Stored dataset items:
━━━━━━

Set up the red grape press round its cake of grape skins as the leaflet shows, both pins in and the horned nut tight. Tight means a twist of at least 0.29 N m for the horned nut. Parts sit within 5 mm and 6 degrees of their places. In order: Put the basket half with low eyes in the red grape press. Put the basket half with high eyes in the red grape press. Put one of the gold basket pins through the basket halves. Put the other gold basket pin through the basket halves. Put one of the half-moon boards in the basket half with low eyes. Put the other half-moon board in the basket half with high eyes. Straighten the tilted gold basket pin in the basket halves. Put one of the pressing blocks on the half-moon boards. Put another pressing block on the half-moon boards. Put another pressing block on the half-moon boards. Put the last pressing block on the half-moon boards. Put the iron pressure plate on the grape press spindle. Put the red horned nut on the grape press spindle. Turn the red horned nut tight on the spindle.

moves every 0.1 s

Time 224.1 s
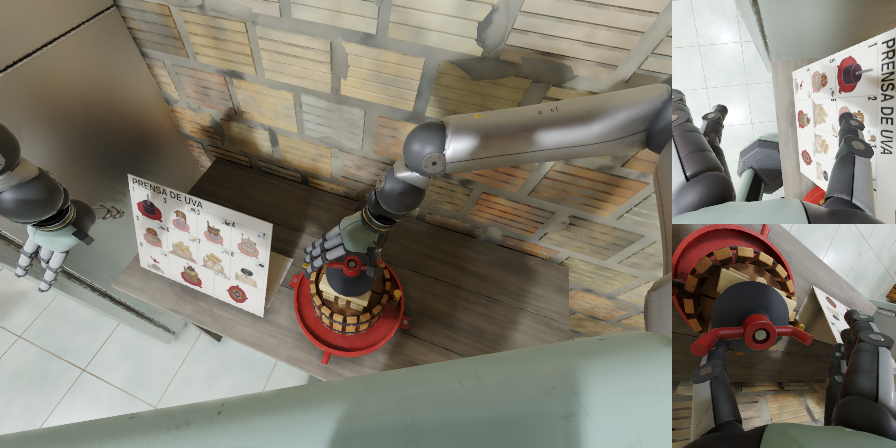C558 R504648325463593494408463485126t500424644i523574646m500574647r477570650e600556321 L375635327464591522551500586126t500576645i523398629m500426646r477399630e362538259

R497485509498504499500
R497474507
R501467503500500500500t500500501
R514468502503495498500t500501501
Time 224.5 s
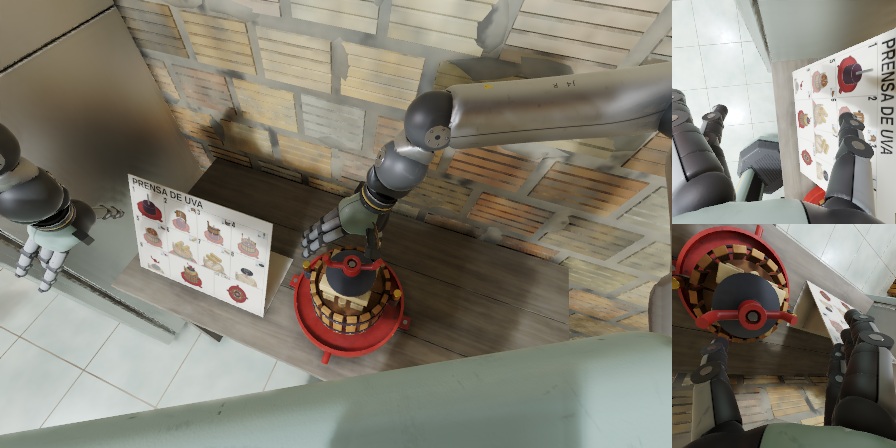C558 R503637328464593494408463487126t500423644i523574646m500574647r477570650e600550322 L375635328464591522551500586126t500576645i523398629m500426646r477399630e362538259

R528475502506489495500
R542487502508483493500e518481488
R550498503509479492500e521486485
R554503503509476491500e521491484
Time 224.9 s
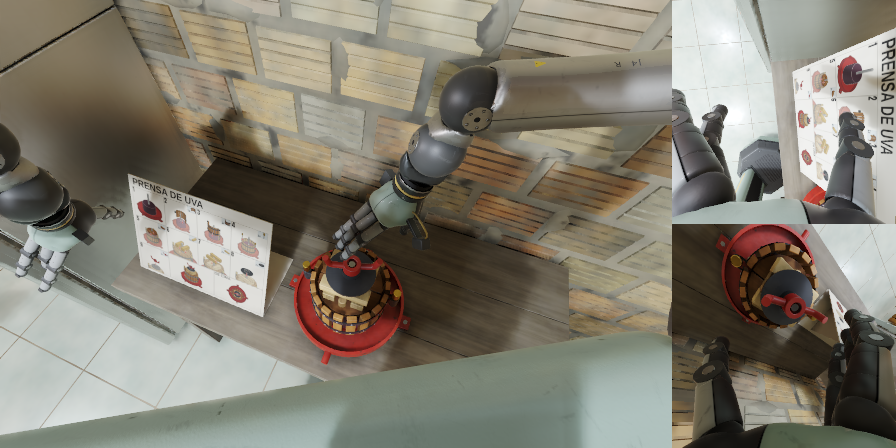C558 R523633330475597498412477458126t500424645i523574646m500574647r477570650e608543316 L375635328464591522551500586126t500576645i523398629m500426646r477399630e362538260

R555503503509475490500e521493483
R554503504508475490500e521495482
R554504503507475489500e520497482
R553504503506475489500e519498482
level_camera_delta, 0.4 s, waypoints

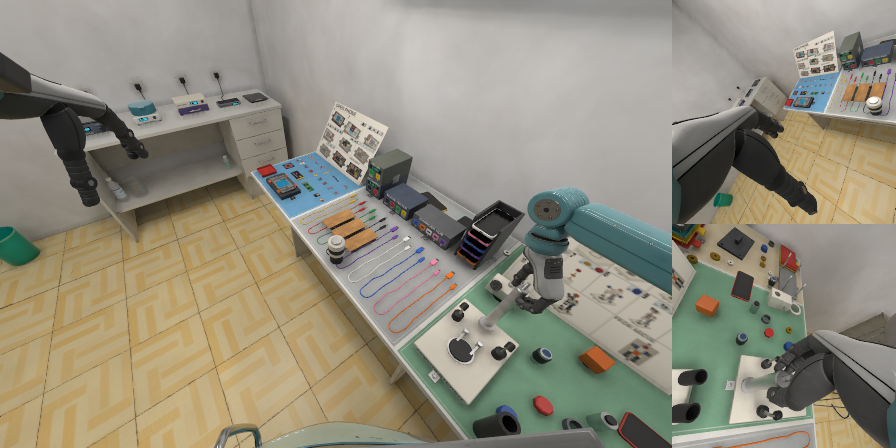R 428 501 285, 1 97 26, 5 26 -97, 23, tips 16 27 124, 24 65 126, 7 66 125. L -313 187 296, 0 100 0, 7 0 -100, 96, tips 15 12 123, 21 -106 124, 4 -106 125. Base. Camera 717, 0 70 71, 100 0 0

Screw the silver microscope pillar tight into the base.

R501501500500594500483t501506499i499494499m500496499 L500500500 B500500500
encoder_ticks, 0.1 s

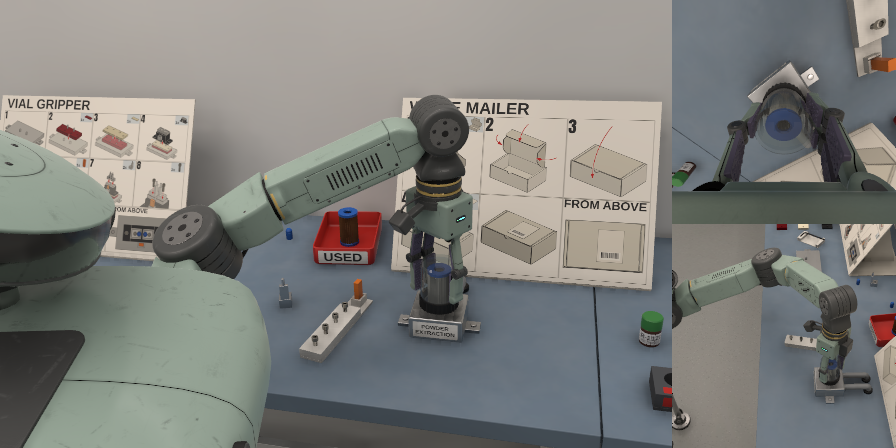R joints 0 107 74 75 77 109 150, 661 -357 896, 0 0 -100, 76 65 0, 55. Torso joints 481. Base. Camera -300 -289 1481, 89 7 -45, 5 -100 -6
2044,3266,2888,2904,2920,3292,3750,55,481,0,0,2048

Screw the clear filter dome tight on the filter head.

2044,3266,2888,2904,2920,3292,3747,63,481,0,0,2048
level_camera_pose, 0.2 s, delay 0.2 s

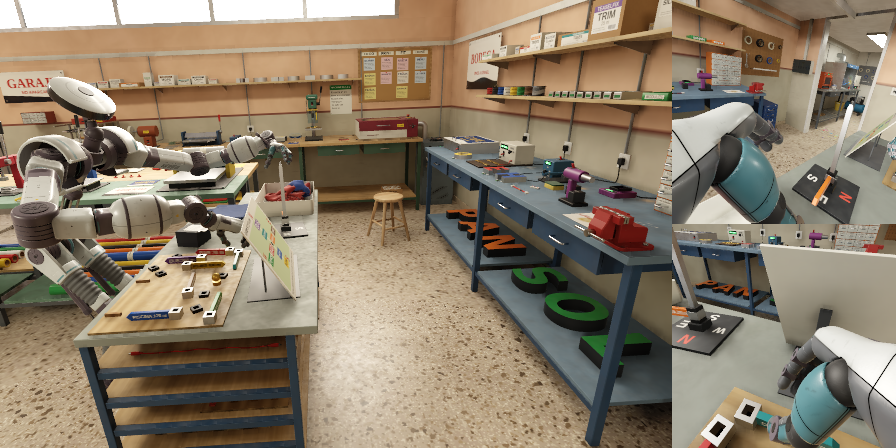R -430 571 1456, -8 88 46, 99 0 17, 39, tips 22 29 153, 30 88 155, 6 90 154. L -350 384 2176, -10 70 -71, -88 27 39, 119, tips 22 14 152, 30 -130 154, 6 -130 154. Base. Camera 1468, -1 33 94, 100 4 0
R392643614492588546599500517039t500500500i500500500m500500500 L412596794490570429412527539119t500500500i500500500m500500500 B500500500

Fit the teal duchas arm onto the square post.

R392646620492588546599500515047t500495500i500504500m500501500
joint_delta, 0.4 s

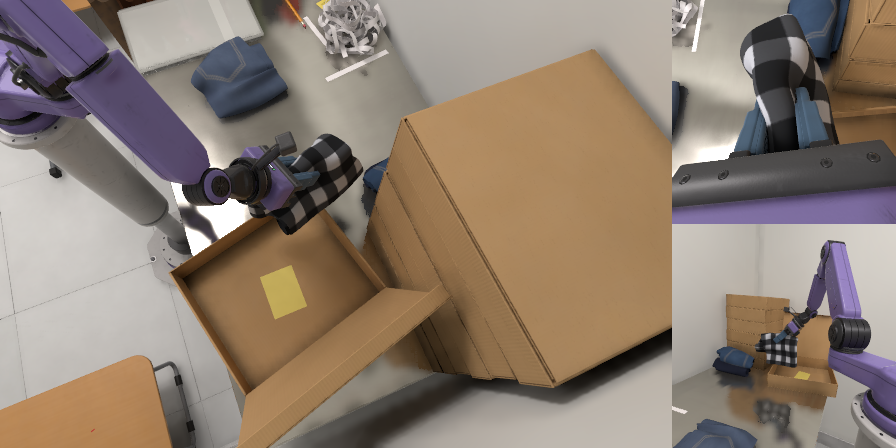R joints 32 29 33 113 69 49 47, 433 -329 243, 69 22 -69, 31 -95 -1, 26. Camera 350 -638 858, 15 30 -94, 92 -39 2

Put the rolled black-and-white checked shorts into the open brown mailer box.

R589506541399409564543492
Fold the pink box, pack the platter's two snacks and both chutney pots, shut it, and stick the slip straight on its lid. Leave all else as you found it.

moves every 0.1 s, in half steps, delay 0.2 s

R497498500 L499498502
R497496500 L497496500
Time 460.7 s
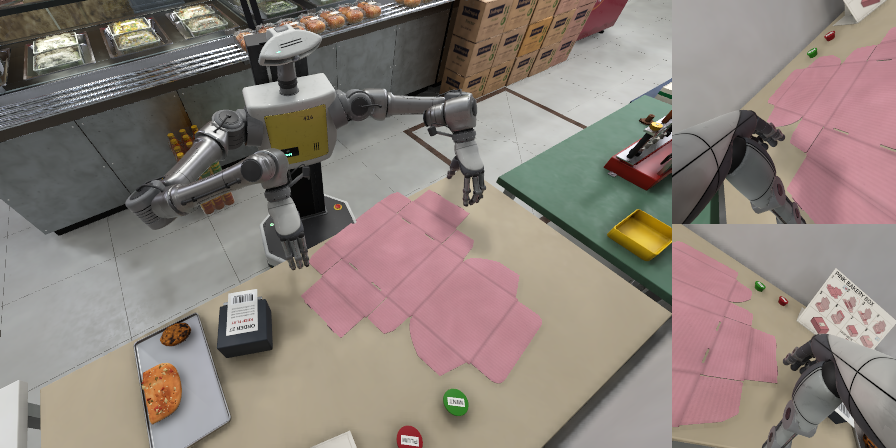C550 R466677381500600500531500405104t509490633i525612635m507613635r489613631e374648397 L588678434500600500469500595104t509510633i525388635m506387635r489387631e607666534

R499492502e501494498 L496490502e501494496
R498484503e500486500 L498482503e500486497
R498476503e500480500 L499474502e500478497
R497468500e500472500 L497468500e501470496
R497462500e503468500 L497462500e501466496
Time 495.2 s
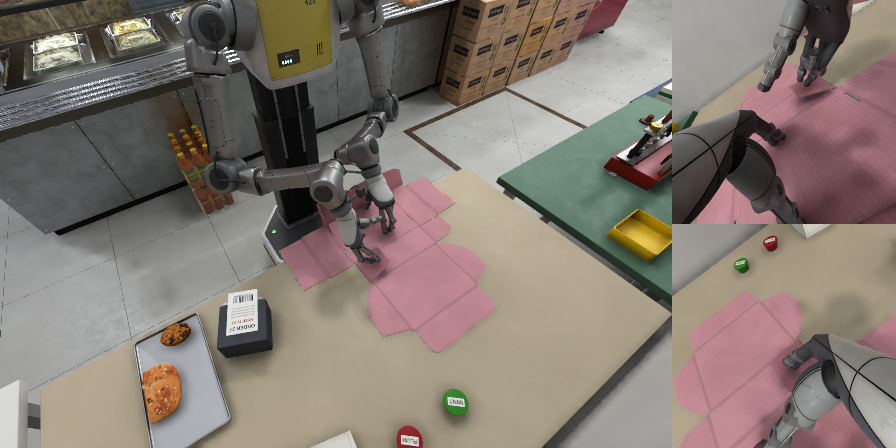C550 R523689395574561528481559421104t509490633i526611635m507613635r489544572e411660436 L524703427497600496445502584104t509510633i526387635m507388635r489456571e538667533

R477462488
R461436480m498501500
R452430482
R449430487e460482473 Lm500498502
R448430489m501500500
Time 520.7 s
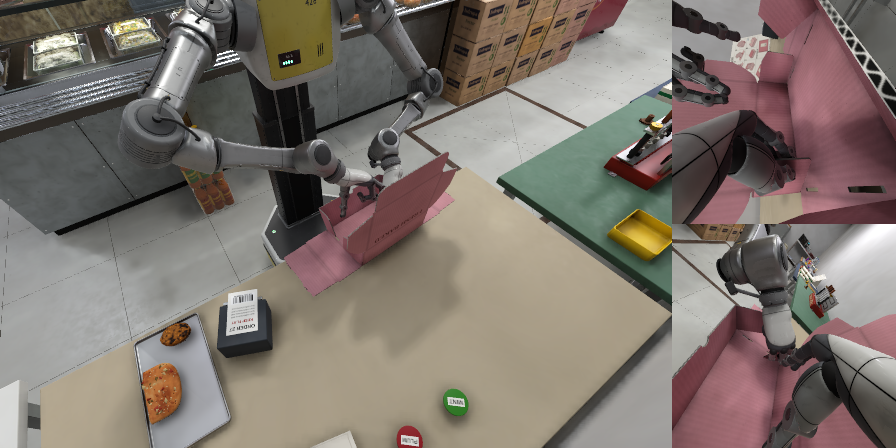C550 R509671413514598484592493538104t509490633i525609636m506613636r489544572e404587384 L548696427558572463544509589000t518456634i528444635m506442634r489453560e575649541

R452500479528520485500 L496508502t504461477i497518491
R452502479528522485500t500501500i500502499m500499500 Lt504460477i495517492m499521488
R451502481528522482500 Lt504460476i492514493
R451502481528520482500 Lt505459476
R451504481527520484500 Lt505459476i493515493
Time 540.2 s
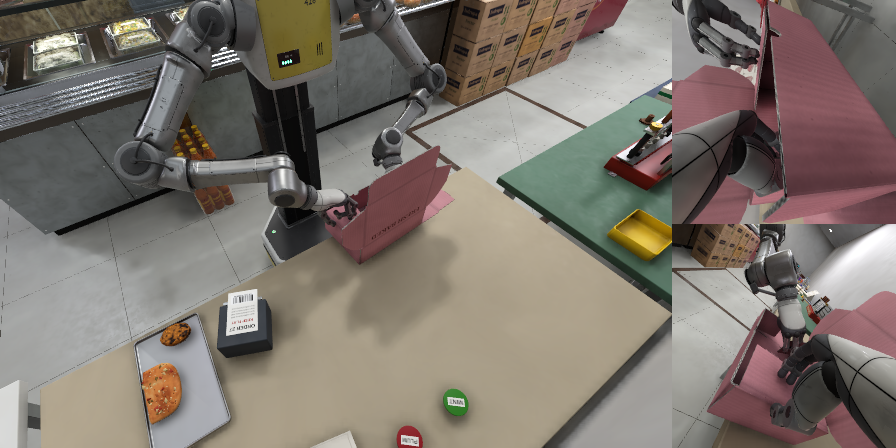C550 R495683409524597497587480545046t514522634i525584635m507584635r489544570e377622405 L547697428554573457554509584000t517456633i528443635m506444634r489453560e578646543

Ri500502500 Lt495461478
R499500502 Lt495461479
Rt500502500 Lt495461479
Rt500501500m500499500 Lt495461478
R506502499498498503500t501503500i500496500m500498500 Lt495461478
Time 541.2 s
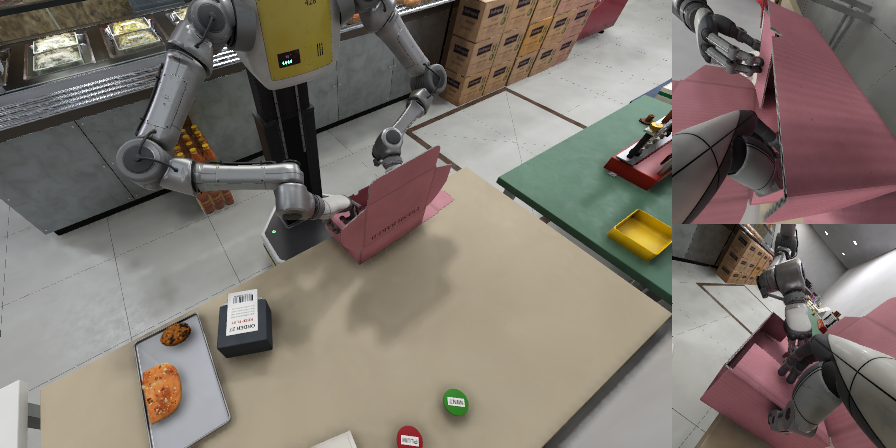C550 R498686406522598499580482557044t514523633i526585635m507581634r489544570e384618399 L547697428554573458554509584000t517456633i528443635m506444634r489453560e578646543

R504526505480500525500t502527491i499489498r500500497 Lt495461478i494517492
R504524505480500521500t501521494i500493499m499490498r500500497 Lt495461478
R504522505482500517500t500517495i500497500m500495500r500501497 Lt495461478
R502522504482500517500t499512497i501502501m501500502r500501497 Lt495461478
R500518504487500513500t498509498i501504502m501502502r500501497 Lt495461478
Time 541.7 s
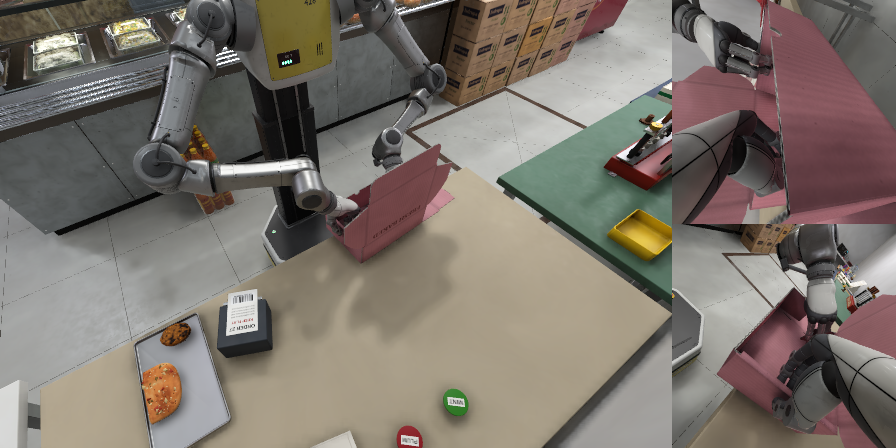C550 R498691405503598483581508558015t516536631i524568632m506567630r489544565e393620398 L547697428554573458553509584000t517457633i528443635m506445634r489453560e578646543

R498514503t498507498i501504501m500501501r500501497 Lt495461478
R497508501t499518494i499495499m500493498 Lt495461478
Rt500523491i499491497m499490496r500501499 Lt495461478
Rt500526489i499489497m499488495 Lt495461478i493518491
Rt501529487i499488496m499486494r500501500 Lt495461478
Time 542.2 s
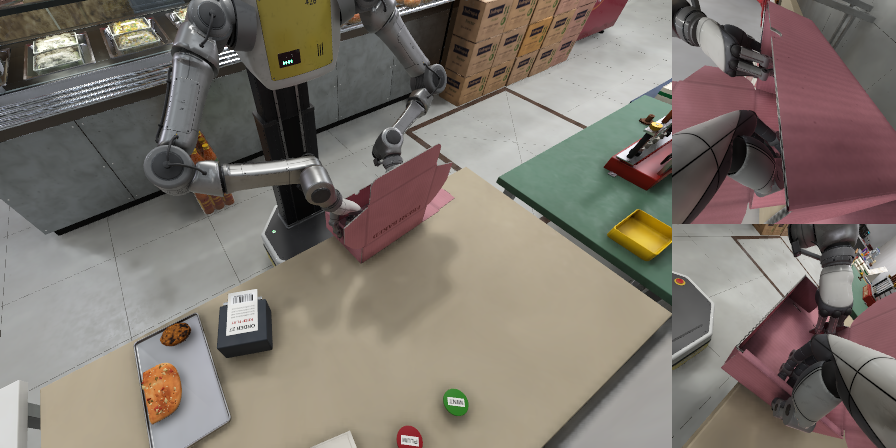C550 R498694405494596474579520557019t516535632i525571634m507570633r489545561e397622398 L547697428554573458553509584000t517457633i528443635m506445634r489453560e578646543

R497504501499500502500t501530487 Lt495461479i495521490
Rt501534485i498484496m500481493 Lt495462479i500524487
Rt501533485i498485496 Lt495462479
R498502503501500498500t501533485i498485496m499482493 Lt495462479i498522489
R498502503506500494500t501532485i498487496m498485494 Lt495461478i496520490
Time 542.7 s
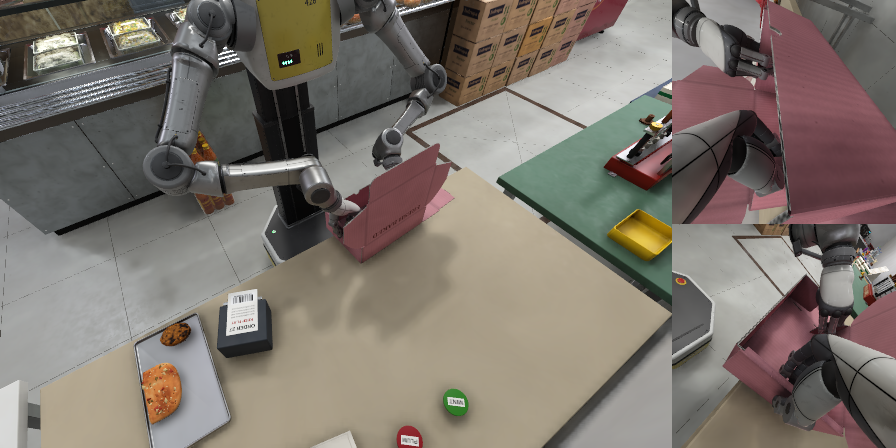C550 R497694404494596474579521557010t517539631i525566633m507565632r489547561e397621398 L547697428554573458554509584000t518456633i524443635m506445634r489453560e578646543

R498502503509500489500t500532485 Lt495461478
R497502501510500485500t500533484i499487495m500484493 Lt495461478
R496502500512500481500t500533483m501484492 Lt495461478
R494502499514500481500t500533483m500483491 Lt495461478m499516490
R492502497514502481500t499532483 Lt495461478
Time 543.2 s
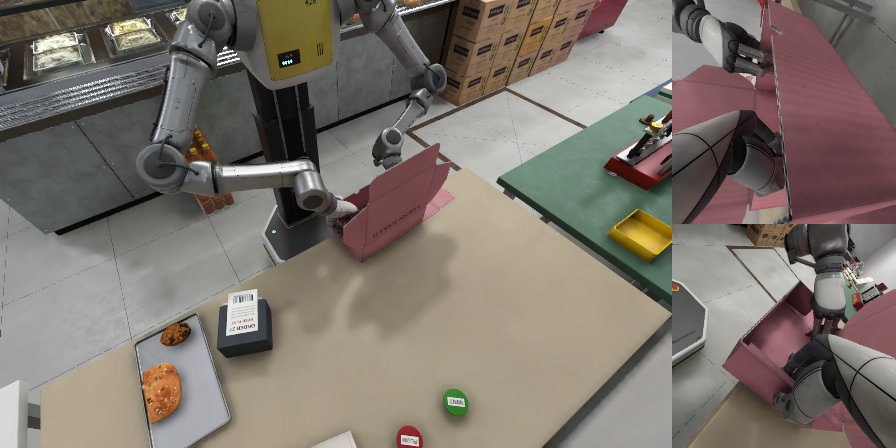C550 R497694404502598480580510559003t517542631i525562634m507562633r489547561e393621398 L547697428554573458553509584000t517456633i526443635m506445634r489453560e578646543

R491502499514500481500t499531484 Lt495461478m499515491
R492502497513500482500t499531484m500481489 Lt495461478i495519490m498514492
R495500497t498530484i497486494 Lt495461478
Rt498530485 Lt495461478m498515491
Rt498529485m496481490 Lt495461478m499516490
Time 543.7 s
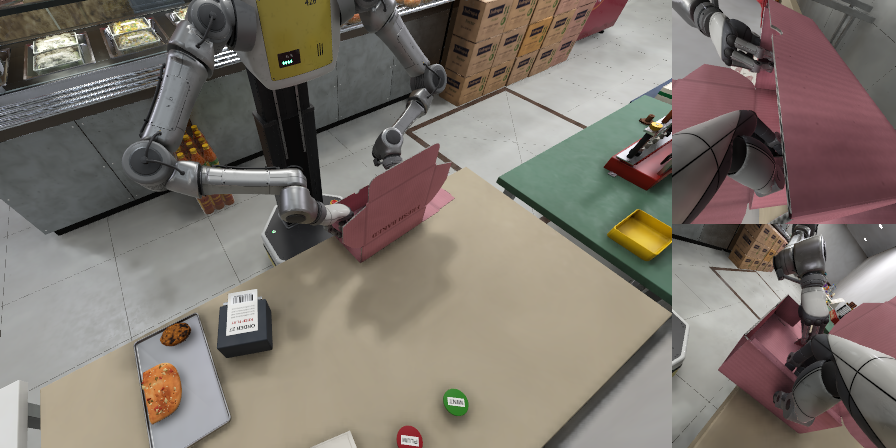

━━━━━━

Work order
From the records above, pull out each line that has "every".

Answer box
moves every 0.1 s
moves every 0.1 s, in half steps, delay 0.2 s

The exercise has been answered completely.